Первое, что она сделала, – это создала для себя творческую атмосферу: приструнила родителей, с утра пиливших Катю за итоговые тройки.
– Какая вам разница? – набросилась она на отца и мать. – Никто в этот аттестат в жизни не заглянет! В Средней Азии, между прочим, необразованные девушки ценятся выше всего. Кому нужна шибко умная жена? Мужики этого терпеть не могут.
– Но ведь ты у нас, Лидочка, умная? – присмирев, возразила мама. – А муж тебя на руках носит.
– А потому и носит, что веду себя по уму: притворяюсь, что глупее его.
На эту житейскую мудрость мать не нашлась что возразить, зато Катя радостно подумала: «А мне и притворяться не надо будет. Я и так… Значит, нас с Димочкой ждет счастливая семейная жизнь! Вот хорошо-то…»
– Садись, позвоночник! – скомандовала Лидия, выставив стул на освещенный центр комнаты. – Будем колдовать. Вот отрастила патлы, кикимора, – не расчешешь!
Колдовство длилось почти до полуночи, и в результате, когда Катя почти уже теряла сознание от неподвижности и густых парфюмерных испарений, Лида вполне удовлетворила свою неутоленную страсть к архитектуре. Не получилось с платьем – отвела душу, возводя монументальную прическу.

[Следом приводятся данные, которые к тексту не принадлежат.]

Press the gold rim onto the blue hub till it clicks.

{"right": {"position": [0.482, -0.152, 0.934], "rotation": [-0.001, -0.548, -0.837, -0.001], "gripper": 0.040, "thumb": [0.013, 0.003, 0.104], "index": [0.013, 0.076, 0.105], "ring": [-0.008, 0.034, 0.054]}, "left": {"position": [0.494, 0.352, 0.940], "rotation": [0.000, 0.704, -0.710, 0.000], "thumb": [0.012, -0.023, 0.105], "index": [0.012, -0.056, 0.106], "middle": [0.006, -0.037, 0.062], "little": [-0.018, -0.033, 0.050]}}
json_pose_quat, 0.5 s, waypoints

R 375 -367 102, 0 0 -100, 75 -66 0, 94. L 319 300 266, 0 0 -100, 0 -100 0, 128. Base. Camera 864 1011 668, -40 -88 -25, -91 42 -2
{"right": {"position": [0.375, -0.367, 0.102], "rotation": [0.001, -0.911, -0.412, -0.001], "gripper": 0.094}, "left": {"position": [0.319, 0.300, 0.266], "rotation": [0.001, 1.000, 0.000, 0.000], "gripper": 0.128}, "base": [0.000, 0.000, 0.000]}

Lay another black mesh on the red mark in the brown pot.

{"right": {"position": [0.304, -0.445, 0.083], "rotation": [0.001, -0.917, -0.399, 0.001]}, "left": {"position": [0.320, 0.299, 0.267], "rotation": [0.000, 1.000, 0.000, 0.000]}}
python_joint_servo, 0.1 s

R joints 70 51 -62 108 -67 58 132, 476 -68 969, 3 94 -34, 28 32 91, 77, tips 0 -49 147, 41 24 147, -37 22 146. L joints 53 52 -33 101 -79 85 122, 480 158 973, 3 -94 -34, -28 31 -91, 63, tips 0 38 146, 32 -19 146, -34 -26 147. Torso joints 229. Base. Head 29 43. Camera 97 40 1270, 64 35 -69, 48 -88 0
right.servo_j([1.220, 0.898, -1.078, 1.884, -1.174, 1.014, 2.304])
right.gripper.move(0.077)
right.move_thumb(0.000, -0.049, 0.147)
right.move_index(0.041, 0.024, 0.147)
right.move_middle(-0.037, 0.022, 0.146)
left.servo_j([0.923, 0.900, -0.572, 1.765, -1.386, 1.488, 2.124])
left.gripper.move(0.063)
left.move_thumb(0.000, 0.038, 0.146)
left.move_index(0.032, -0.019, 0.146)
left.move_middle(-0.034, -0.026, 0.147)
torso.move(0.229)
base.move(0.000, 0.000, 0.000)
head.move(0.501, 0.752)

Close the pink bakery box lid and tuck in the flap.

В итоге на голове у Кати возник не то орбитальный комплекс из нескольких состыкованных между собою космических станций, не то целый фантастический город будущего с круглыми жилыми зданиями, транспортными магистралями, а возможно, еще и театрами, стадионами и аэропортами.

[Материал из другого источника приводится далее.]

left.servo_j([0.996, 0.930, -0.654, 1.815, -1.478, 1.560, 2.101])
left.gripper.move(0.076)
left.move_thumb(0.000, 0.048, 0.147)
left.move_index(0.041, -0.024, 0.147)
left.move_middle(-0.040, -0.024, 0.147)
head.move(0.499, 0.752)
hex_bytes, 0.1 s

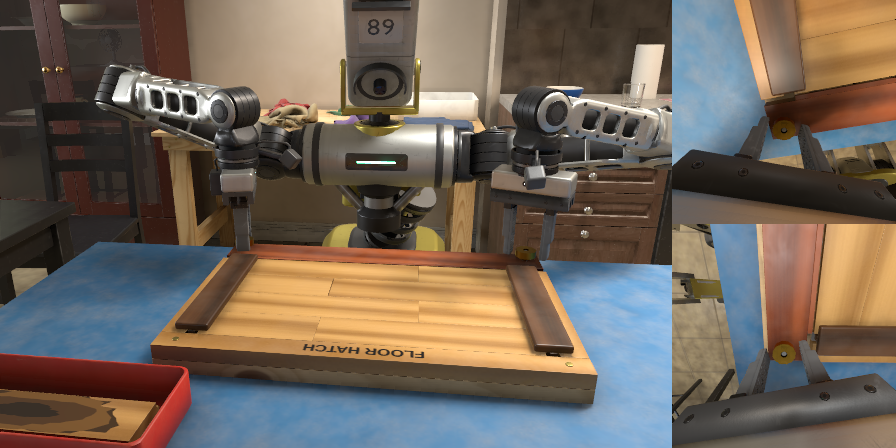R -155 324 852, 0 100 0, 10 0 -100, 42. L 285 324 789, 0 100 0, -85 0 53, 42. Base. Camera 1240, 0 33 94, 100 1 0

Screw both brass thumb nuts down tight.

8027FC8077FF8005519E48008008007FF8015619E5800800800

Надо лбом и на висках лежали толстые валики наподобие диванных, на макушке топорщились букли в виде спиральных антенн.
Любая японка, увидев сие творение, действительно крепко призадумалась бы…
Все это было тщательно замазано фиксирующими гелями, да еще и залакировано. По прическе можно было постукивать пальцами, как по африканскому барабану.
– Отпад! Вот что значит талант! – с гордостью похвалила сама себя Лидия и нанесла последний штрих: приколола к Катиным волосам – вернее, к тому, что прежде было волосами, – крупную шелковую розу, срезанную с платья.
– Прямо вот так и идти? – несмело спросила Катя, у которой уже заплетался язык и все плыло перед глазами. – А не подумают, что я… того?
– А тебя, милая моя, и так считают малость чокнутой, так что какая разница! Не боись. Я плохого не посоветую.
В довершение всего Лидия велела родителям забрать у Екатерины подушку и припрятать ее подальше, от соблазна.
– Сегодня наша выпускница будет спать на бревнышке, чтоб не разрушить мое произведение, – сказала она тоном доктора, прописывающего процедуры. – А что, японские аристократки всегда так поступают.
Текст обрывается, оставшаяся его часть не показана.